Ce travail est essentiellement esthétique, et même poétique. Descartes ne l'ignorait pas : « Il y a en nous des semences de science, comme dans un silex des semences de feu ; les philosophes les extraient par raison ; les poètes les arrachent par imagination : elles brillent alors davantage. » (Olympiques, 1619-1620)
Ce travail, dans les Regulæ, est proprement produit par l'ego. Dans la Traumdeutung, il est, si ce n'est produit, du moins causé par la résistance du ich.
Pourquoi, et en quoi, le ich résiste-t-il ? Il résiste parce qu'il est, d'une manière ou d'une autre, sous l'instance de la loi (la loi, l'ordre du symbolique). Le ich est sujet de la loi. De quelle loi ? La loi sans sujet, objective, de la science, ou la loi assujettissante du droit ? La question contient ici la réponse, mais il vaudrait mieux y regarder quand même de plus près.
Aucun mécanicien ne dirait qu'une résistance produit un travail, mais plutôt qu'un travail produit une résistance. Aussi n'est-ce pas la résistance du ich qui produit un travail de condensation et de déplacement, d'où résulterait un refoulement dans l'inconscient. Plutôt est-ce le es qui produirait ce travail, qui ressemble à celui que produit l'ego, dans les Regulæ, provoquant la saisie par la conscience : l'intuition.
Qu'est-ce qui résiste au travail de l'imagination dans les Regulæ ? Disons : nos capacités d'embrasser d'un seul coup d'œil de longues chaînes d'inférences.

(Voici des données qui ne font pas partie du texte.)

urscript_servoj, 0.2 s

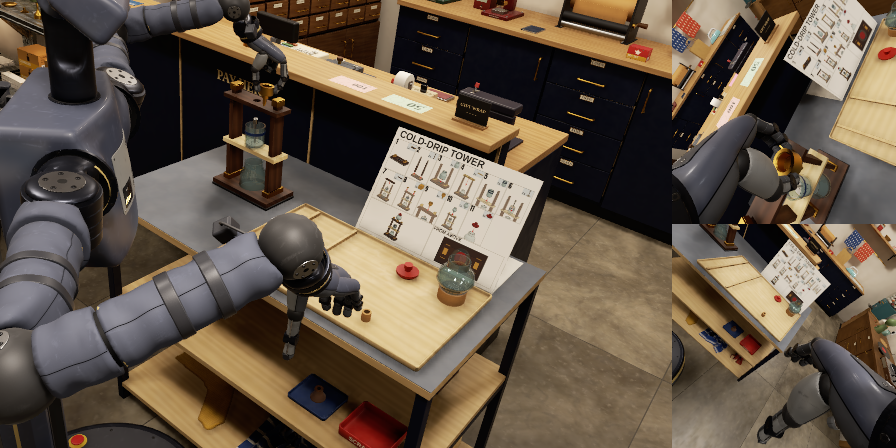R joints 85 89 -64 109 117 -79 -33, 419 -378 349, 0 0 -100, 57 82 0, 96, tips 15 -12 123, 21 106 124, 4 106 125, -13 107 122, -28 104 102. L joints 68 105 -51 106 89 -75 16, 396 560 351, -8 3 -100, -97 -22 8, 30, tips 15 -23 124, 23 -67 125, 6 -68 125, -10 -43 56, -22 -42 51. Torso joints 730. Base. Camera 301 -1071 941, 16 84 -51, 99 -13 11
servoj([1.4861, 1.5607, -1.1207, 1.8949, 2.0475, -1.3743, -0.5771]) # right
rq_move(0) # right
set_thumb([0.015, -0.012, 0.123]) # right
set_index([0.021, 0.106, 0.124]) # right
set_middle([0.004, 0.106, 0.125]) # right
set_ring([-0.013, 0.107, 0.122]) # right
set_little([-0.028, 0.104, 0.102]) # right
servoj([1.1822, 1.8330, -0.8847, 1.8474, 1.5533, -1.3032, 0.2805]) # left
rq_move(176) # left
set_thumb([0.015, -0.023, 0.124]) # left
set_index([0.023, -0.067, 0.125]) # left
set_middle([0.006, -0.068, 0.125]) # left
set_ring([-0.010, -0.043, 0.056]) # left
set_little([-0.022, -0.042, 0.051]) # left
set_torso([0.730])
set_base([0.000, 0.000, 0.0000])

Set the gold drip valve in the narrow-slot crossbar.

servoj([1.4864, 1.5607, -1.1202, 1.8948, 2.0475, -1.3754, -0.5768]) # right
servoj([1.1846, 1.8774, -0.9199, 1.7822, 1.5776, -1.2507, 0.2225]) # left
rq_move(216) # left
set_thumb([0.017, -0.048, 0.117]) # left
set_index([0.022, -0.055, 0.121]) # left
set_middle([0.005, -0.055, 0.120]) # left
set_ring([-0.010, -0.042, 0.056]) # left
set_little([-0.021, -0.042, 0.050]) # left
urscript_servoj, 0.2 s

Cette réponse n'est pas fausse, mais demeure insatisfaisante. Plutôt importerait-il de dire ce qui dans de telles chaînes fait résistance. Et peut-être est-ce seulement la chaîne : sa consistance.
« Je sais que c'est vrai, mais je ne comprends plus ce que ça veut dire. » La résistance viendrait ici encore de la loi d'une « loi naturelle » de la logique ; du rationnel en tant qu'il est réel.
Je pourrais compléter mon schéma du réel, de l'imaginaire et du symbolique en lui introduisant la résistance :
symbolique | conception | rationnel |
imaginaire | perception | intuitif |
réel | sensitivité | réel |
En faisant du ich le sujet de la raison, il n'y a rien d'étonnant qu'il devienne l'agent de la résistance.
Vu ainsi, l'imaginaire la faculté d'imaginer, l'imagination devient une interface entre le réel la résistance du réel, voire son opacité et le rationnel la rationalité du réel, la réalité du rationnel.
Pour Freud, le passage à la conscience suppose la traduction en symbolique. Descartes ignore la conscience, et plus encore l'inconscient. Il ne parle que de la claire intuition, et elle suppose le passage de la raison à l'imagination. Plus exactement, elle suppose une transformation de la pensée d'exercice de la raison en exercice de l'imagination. Le symbolique deviendrait-il alors l'interface entre l'imaginaire et le réel ? C'est à dire, proprement une prothèse ?
Tout cela ne prend sens qu'avec les concepts de travail, de résistance et de puissance de puissance au sens de Poincaré, et même au sens pragmatique de pouvoir sur le réel.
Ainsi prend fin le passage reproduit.